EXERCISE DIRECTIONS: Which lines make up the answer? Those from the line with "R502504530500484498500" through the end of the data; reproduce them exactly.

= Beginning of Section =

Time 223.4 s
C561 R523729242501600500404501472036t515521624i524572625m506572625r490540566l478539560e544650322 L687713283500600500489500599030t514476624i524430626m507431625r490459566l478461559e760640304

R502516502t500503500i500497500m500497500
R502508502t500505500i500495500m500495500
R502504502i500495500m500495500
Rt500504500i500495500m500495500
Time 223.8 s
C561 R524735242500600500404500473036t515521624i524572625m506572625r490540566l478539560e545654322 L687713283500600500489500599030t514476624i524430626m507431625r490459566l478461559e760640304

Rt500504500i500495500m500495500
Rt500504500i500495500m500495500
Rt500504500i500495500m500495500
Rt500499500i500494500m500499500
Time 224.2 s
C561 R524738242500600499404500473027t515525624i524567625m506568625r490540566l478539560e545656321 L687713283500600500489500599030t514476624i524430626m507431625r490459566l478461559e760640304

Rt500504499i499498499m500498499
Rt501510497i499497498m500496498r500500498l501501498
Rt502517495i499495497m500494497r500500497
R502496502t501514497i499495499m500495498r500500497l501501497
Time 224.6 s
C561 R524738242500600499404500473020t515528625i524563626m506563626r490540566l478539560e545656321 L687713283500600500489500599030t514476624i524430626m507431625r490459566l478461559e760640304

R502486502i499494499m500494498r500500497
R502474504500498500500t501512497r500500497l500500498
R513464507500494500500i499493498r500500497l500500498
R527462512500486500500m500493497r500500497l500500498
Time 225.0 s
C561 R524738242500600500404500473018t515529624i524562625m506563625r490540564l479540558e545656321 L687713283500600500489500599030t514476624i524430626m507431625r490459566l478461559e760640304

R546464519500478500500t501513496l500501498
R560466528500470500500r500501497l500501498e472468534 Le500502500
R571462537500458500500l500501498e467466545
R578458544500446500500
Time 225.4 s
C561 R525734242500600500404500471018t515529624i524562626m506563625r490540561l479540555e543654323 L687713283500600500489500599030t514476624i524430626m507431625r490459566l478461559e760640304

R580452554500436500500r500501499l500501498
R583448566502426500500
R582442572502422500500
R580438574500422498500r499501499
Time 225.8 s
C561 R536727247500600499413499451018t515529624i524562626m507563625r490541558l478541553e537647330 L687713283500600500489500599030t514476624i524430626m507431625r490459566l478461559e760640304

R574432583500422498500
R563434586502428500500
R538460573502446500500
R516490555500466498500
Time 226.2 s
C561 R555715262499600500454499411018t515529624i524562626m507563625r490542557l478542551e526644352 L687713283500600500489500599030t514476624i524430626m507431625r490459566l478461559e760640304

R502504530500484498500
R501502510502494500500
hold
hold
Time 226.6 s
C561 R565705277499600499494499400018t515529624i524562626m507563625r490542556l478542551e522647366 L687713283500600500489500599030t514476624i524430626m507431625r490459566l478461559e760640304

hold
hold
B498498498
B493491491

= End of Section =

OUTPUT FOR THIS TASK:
R502504530500484498500
R501502510502494500500
hold
hold
Time 226.6 s
C561 R565705277499600499494499400018t515529624i524562626m507563625r490542556l478542551e522647366 L687713283500600500489500599030t514476624i524430626m507431625r490459566l478461559e760640304

hold
hold
B498498498
B493491491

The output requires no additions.